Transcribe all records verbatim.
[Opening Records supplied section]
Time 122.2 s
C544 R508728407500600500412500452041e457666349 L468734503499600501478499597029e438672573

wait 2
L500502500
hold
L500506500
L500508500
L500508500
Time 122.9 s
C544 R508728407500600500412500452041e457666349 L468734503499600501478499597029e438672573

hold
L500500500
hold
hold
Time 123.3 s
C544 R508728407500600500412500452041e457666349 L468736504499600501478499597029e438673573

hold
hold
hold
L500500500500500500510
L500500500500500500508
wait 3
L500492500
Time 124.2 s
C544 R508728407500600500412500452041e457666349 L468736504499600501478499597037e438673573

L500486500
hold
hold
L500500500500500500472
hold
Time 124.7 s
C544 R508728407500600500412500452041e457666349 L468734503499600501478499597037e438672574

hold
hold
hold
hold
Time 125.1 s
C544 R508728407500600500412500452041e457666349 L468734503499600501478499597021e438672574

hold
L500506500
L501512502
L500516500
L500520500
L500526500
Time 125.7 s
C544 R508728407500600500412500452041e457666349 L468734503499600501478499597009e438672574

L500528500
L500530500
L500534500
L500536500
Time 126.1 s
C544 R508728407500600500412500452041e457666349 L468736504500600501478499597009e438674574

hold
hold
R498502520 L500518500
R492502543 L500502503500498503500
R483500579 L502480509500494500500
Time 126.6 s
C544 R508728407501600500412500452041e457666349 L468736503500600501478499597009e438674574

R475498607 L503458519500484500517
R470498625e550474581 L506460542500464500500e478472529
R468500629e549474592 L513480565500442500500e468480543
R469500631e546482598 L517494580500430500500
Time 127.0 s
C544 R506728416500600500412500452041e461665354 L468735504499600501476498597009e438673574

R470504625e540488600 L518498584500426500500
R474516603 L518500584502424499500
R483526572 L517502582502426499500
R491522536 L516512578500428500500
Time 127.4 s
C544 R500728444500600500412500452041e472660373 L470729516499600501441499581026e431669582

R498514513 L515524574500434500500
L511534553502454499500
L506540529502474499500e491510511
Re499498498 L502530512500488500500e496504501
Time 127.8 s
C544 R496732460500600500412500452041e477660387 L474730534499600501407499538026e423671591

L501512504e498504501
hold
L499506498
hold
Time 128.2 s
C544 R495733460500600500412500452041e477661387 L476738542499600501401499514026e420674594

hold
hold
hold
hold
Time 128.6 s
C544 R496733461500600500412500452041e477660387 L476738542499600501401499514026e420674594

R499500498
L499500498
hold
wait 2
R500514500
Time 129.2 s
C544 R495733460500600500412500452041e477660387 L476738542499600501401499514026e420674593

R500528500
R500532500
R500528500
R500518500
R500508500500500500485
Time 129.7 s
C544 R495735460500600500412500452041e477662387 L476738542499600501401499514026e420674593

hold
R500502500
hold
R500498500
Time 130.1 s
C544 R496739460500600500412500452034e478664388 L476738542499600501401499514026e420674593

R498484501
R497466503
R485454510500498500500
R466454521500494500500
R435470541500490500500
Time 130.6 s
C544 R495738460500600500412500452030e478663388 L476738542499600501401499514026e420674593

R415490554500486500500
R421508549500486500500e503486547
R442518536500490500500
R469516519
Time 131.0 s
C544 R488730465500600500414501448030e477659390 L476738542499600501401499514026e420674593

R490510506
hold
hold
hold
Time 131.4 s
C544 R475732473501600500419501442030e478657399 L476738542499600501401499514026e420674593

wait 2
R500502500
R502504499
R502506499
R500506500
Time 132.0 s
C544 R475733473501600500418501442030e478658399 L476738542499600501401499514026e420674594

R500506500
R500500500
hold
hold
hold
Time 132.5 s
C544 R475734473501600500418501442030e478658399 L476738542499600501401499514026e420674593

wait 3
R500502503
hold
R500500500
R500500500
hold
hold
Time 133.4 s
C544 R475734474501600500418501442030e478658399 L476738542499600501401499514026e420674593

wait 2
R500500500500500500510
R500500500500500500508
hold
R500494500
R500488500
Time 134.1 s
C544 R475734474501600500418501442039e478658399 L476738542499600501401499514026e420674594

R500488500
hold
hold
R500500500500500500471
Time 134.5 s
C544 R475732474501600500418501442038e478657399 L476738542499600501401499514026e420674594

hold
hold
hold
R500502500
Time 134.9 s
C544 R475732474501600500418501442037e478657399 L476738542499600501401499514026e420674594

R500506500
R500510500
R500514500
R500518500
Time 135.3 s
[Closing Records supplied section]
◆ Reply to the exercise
Time 122.2 s
C544 R508728407500600500412500452041e457666349 L468734503499600501478499597029e438672573

wait 2
L500502500
hold
L500506500
L500508500
L500508500
Time 122.9 s
C544 R508728407500600500412500452041e457666349 L468734503499600501478499597029e438672573

hold
L500500500
hold
hold
Time 123.3 s
C544 R508728407500600500412500452041e457666349 L468736504499600501478499597029e438673573

hold
hold
hold
L500500500500500500510
L500500500500500500508
wait 3
L500492500
Time 124.2 s
C544 R508728407500600500412500452041e457666349 L468736504499600501478499597037e438673573

L500486500
hold
hold
L500500500500500500472
hold
Time 124.7 s
C544 R508728407500600500412500452041e457666349 L468734503499600501478499597037e438672574

hold
hold
hold
hold
Time 125.1 s
C544 R508728407500600500412500452041e457666349 L468734503499600501478499597021e438672574

hold
L500506500
L501512502
L500516500
L500520500
L500526500
Time 125.7 s
C544 R508728407500600500412500452041e457666349 L468734503499600501478499597009e438672574

L500528500
L500530500
L500534500
L500536500
Time 126.1 s
C544 R508728407500600500412500452041e457666349 L468736504500600501478499597009e438674574

hold
hold
R498502520 L500518500
R492502543 L500502503500498503500
R483500579 L502480509500494500500
Time 126.6 s
C544 R508728407501600500412500452041e457666349 L468736503500600501478499597009e438674574

R475498607 L503458519500484500517
R470498625e550474581 L506460542500464500500e478472529
R468500629e549474592 L513480565500442500500e468480543
R469500631e546482598 L517494580500430500500
Time 127.0 s
C544 R506728416500600500412500452041e461665354 L468735504499600501476498597009e438673574

R470504625e540488600 L518498584500426500500
R474516603 L518500584502424499500
R483526572 L517502582502426499500
R491522536 L516512578500428500500
Time 127.4 s
C544 R500728444500600500412500452041e472660373 L470729516499600501441499581026e431669582

R498514513 L515524574500434500500
L511534553502454499500
L506540529502474499500e491510511
Re499498498 L502530512500488500500e496504501
Time 127.8 s
C544 R496732460500600500412500452041e477660387 L474730534499600501407499538026e423671591

L501512504e498504501
hold
L499506498
hold
Time 128.2 s
C544 R495733460500600500412500452041e477661387 L476738542499600501401499514026e420674594

hold
hold
hold
hold
Time 128.6 s
C544 R496733461500600500412500452041e477660387 L476738542499600501401499514026e420674594

R499500498
L499500498
hold
wait 2
R500514500
Time 129.2 s
C544 R495733460500600500412500452041e477660387 L476738542499600501401499514026e420674593

R500528500
R500532500
R500528500
R500518500
R500508500500500500485
Time 129.7 s
C544 R495735460500600500412500452041e477662387 L476738542499600501401499514026e420674593

hold
R500502500
hold
R500498500
Time 130.1 s
C544 R496739460500600500412500452034e478664388 L476738542499600501401499514026e420674593

R498484501
R497466503
R485454510500498500500
R466454521500494500500
R435470541500490500500
Time 130.6 s
C544 R495738460500600500412500452030e478663388 L476738542499600501401499514026e420674593

R415490554500486500500
R421508549500486500500e503486547
R442518536500490500500
R469516519
Time 131.0 s
C544 R488730465500600500414501448030e477659390 L476738542499600501401499514026e420674593

R490510506
hold
hold
hold
Time 131.4 s
C544 R475732473501600500419501442030e478657399 L476738542499600501401499514026e420674593

wait 2
R500502500
R502504499
R502506499
R500506500
Time 132.0 s
C544 R475733473501600500418501442030e478658399 L476738542499600501401499514026e420674594

R500506500
R500500500
hold
hold
hold
Time 132.5 s
C544 R475734473501600500418501442030e478658399 L476738542499600501401499514026e420674593

wait 3
R500502503
hold
R500500500
R500500500
hold
hold
Time 133.4 s
C544 R475734474501600500418501442030e478658399 L476738542499600501401499514026e420674593

wait 2
R500500500500500500510
R500500500500500500508
hold
R500494500
R500488500
Time 134.1 s
C544 R475734474501600500418501442039e478658399 L476738542499600501401499514026e420674594

R500488500
hold
hold
R500500500500500500471
Time 134.5 s
C544 R475732474501600500418501442038e478657399 L476738542499600501401499514026e420674594

hold
hold
hold
R500502500
Time 134.9 s
C544 R475732474501600500418501442037e478657399 L476738542499600501401499514026e420674594

R500506500
R500510500
R500514500
R500518500
Time 135.3 s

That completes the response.